Joanne Jordan (September 5, 1920 – July 29, 2009) was an American actress and television spokesmodel who appeared in at least 12 films and 200 TV shows.

==Early years==
Jordan's father was a salesman, and she thought that she "inherited that quality". At one point, for less than three months, she and her sister operated a restaurant, The Ranch House. She tried working as a model but had little success because her figure did not match what fashion photographers wanted.

== Career ==
Jordan's debut in commercials occurred on KTLA-TV when she promoted canned tuna during the broadcast of an old film. She appeared in her first network commercial when she had a small role on The George Burns and Gracie Allen Show and was asked to also do a commercial in the program. She was especially nervous during her first 1 1/2 years in that job, when she tried to memorize all of her lines. Then she began reading from cue cards or Teleprompters. She performed in commercials for "products ranging from cosmetics to cigarettes and canned tuna fish". She acknowledged some competition from better-known actresses, but she said that they were at a disadvantage; having played roles so much, they found it difficult to come across as themselves. Her gross income from commercials was approximately $200,000 per year. She continued making them after she became co-host of a Hollywood-based interview program.

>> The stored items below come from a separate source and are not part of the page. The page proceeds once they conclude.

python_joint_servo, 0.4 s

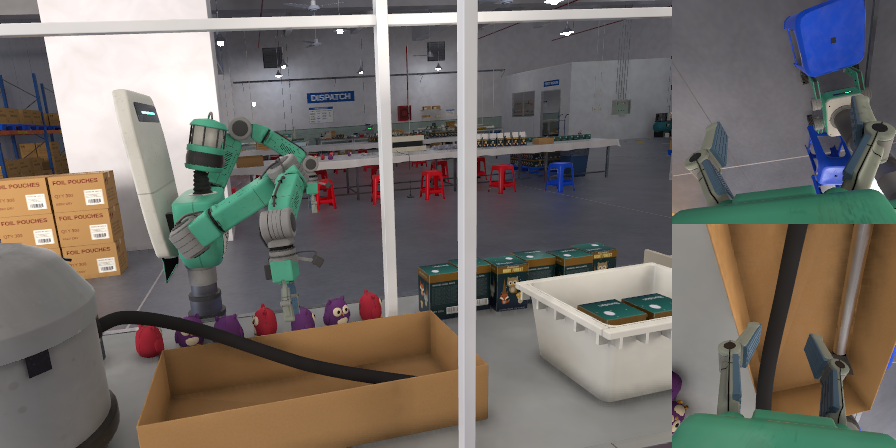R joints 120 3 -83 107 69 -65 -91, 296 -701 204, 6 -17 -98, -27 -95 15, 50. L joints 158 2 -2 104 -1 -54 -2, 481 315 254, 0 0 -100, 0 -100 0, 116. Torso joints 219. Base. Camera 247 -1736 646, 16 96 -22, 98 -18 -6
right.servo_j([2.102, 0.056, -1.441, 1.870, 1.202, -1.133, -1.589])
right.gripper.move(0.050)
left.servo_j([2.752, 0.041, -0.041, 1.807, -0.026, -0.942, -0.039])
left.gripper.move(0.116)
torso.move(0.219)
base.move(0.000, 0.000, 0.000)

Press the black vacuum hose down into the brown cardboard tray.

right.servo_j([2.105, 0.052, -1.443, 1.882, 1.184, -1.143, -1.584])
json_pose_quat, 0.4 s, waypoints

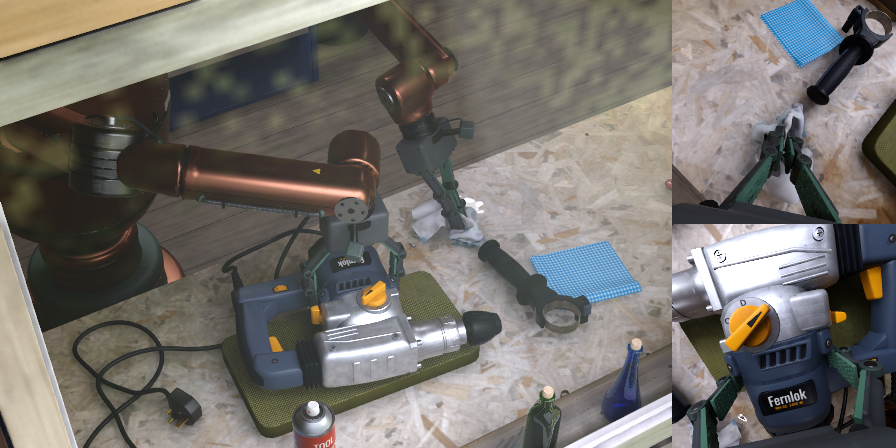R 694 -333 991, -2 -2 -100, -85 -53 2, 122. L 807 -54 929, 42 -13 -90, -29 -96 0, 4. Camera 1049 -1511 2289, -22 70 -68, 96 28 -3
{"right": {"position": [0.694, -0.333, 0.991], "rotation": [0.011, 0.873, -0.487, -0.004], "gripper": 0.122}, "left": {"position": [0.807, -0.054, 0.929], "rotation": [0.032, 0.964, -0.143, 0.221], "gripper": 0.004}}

Jordan was co-host of Here's Hollywood, an NBC afternoon program that featured interviews and presented celebrities in various settings around Hollywood.

Her film credits include Loophole and Son of Sinbad. She also portrayed Queen Mirtha on the television series Space Patrol. Other TV shows on which she acted included City Detective, Four Star Playhouse, and Racket Squad.

Besides film, she acted on stage, at one time performing in a Noël Coward play at the Harold Lloyd co-founded Beverly Hills Little Theatre for Professionals.

== Personal life ==
Jordan was married twice and had three children.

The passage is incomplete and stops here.